"""Generate per-operator TC vs Profiling comparison data.

Reads TC chrome traces (from --performance-model profiling --chrome-trace)
for exact per-op invocation counts and latencies. No layer_multiplier needed.

Uses pre-extracted forward-pass trace CSVs from the repo for profiling
ground truth.

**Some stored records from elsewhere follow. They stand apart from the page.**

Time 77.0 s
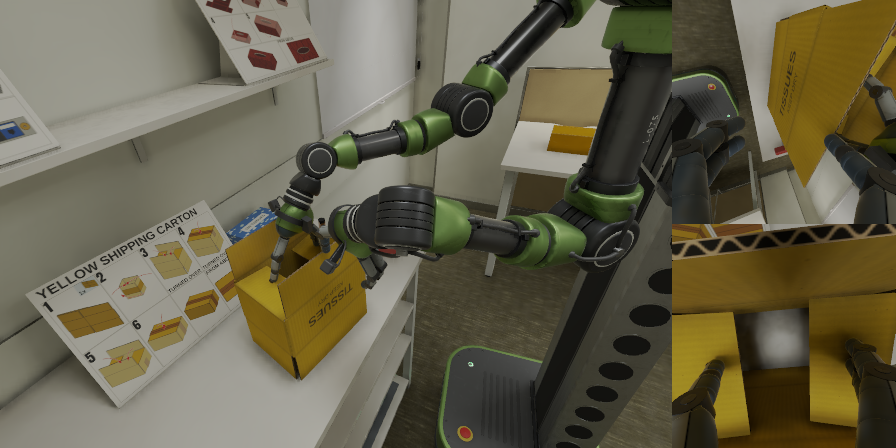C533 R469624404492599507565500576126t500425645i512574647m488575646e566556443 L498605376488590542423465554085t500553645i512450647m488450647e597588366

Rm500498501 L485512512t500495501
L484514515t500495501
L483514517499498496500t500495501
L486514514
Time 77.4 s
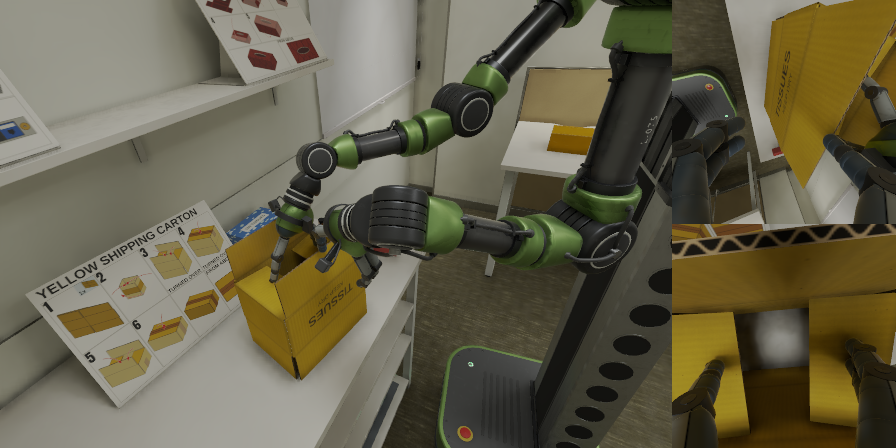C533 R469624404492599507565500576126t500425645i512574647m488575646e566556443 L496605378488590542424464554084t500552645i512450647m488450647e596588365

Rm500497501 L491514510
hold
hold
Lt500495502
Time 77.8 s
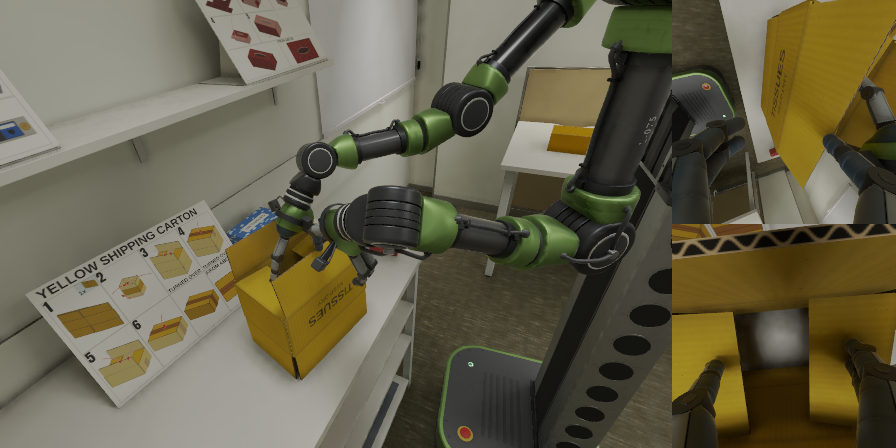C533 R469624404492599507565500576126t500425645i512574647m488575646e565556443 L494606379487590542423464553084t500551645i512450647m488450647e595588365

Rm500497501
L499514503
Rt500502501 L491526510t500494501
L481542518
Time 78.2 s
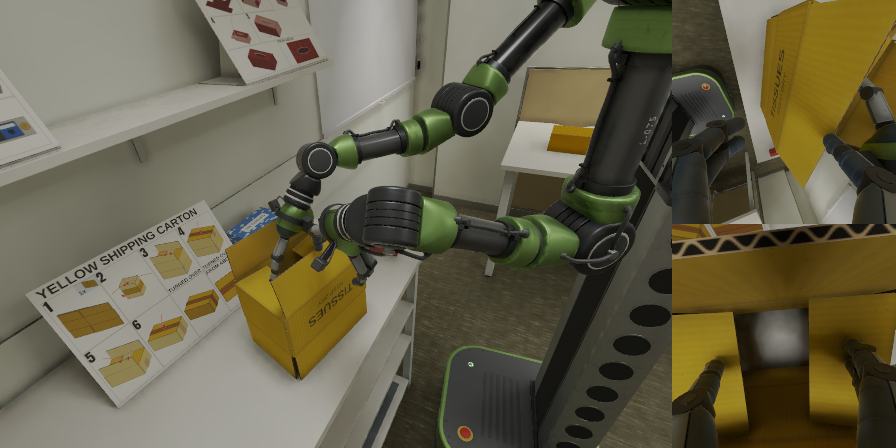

All inputs are checked into the repository.

Usage:
    python3.10 tools/perf_data_analysis/generate_op_comparison.py \
        [--trace-dir docs/perf_database/forward_pass_traces] \
        [--data-dir <db_path>]

Outputs results/op_comparison.json with per-kernel-type rows:
  TC (HIT empirical + MISS analytic) vs Profiling per-forward.
"""

import argparse
import csv
import json
import os
from collections import defaultdict
from typing import Any

import yaml


DEFAULT_DATA_DIR = (
    "tensor_cast/performance_model/profiling_database/data"
    "/ATLAS_800_A3_752T_128G_DIE/vllm_ascend/vllm0.18.0_torch2.9.0_cann8.5"
)

TRACE_DIR = "docs/perf_database/forward_pass_traces"

TC_UNMODELED_STATUS = "TC\u672a\u5efa\u6a21"
SCENARIO_SEPARATOR = "\u2014"
TC_LATENCY_HEADER = "TC(\u03bcs)"
TC_COUNT_HEADER = "TC\u6b21\u6570"
PROF_LATENCY_HEADER = "Prof(\u03bcs)"
PROF_COUNT_HEADER = "Prof\u6b21\u6570"
LATENCY_ERROR_HEADER = "\u5ef6\u8fdf\u8bef\u5dee"
COUNT_ERROR_HEADER = "\u6b21\u6570\u8bef\u5dee"
PROF_SHARE_HEADER = "Prof\u5360\u6bd4"
STATUS_HEADER = "\u72b6\u6001"

# TC chrome trace files (generated by Step 2 with --chrome-trace)
TC_TRACE_FILES = {
    "Qwen3 PF": "results/qwen3_pf_trace.json",
    "Qwen3 DC": "results/qwen3_dc_trace.json",
    "DSv3 PF": "results/dsv3_pf_trace.json",
    "DSv3 DC": "results/dsv3_dc_trace.json",
}


def get_scenarios(trace_dir: str = TRACE_DIR):
    return [
        {
            "name": "Qwen3 PF",
            "m6": "results/qwen3_prefill_m6.json",
            "trace_csv": f"{trace_dir}/qwen3-32b_pf_4112tok.csv",
            "tc_trace": TC_TRACE_FILES["Qwen3 PF"],
        },
        {
            "name": "Qwen3 DC",
            "m6": "results/qwen3_decode_m6.json",
            "trace_csv": f"{trace_dir}/qwen3-32b_dc_16tok.csv",
            "tc_trace": TC_TRACE_FILES["Qwen3 DC"],
        },
        {
            "name": "DSv3 PF",
            "m6": "results/dsv3_prefill_m6.json",
            "trace_csv": f"{trace_dir}/dsv3_pf_4099tok.csv",
            "tc_trace": TC_TRACE_FILES["DSv3 PF"],
        },
        {
            "name": "DSv3 DC",
            "m6": "results/dsv3_decode_m6.json",
            "trace_csv": f"{trace_dir}/dsv3_dc_1tok.csv",
            "tc_trace": TC_TRACE_FILES["DSv3 DC"],
        },
    ]


def parse_profiling_by_type(trace_csv: str) -> dict[str, dict[str, Any]]:
    """Parse a forward-pass trace CSV with hcom deduplication.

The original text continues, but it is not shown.